I have a problem with turkish special characters on different machines. The following code:
String turkish = "ğüşçĞÜŞÇı";
String test1 = new String(turkish.getBytes());
String test2 = new String(turkish.getBytes("UTF-8"));
String test3 = new String(turkish.getBytes("UTF-8"), "UTF-8");
System.out.println(test1);
System.out.println(test2);
System.out.println(test3);
On a Mac the three Strings are the same as the original string. On a Windows machine the three lines are (Printed with the Netbeans 6.7 console):
?ü?ç?Ü?Ç?
ğüşçĞÜŞÇı
?ü?ç?Ü?Ç?
I don't get the problem.
String test1 = new String(turkish.getBytes());
You're taking the Unicode String including the Turkish characters, and turning it into bytes using the default encoding (using the default encoding is usually a mistake). You're then taking those bytes and decoding them back into a String, again using the default encoding. The result is you've achieved nothing (except losing any characters that don't fit in the default encoding); whether you have put a String through an encode/decode cycle has no effect on what the following System.out.println(test1) does because that's still printing a String and not bytes.

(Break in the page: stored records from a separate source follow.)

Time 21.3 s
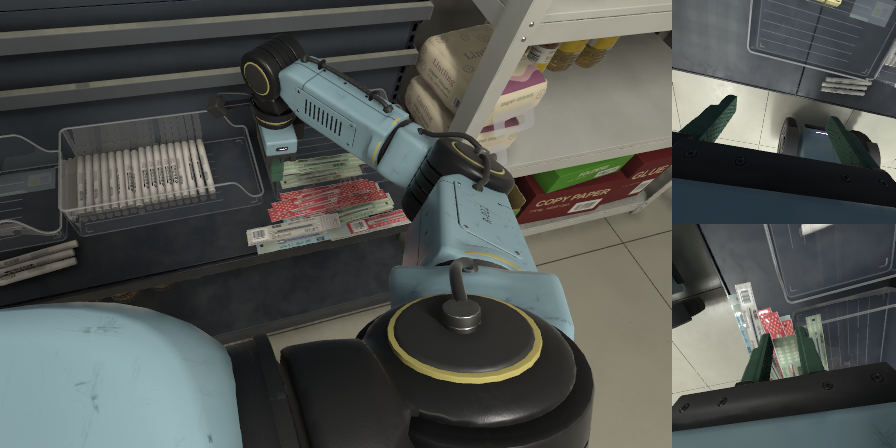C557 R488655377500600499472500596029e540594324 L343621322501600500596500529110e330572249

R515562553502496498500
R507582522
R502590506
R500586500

String test2 = new String(turkish.getBytes("UTF-8"));
Encodes as UTF-8 and then decodes using the default encoding. On Mac the default encoding is UTF-8 so this does nothing. On Windows the default encoding is never UTF-8 so the result is the wrong characters.
String test3 = new String(turkish.getBytes("UTF-8"), "UTF-8");
Does precisely nothing.
To write Strings to stdout with a different encoding than the default encoding, you'd create a encoder something like new OutputStreamWriter(System.out, "cp1252") and send the string content to that.
However in this case, it looks like the console is using Windows code page 1252 Western European (+1 ATorres). There is no encoding mismatch issue here at all, so you won't be able to solve it by re-encoding strings!
The default encoding cp1252 matches the console's encoding, it's just that cp1252 doesn't contain the Turkish characters ğşĞŞı at all. You can see the other characters that are in cp1252, üçÜÇ, come through just fine. Unless you can reconfigure the console to use a different encoding that does include all the characters you want, there is no way you'll be able to output those characters.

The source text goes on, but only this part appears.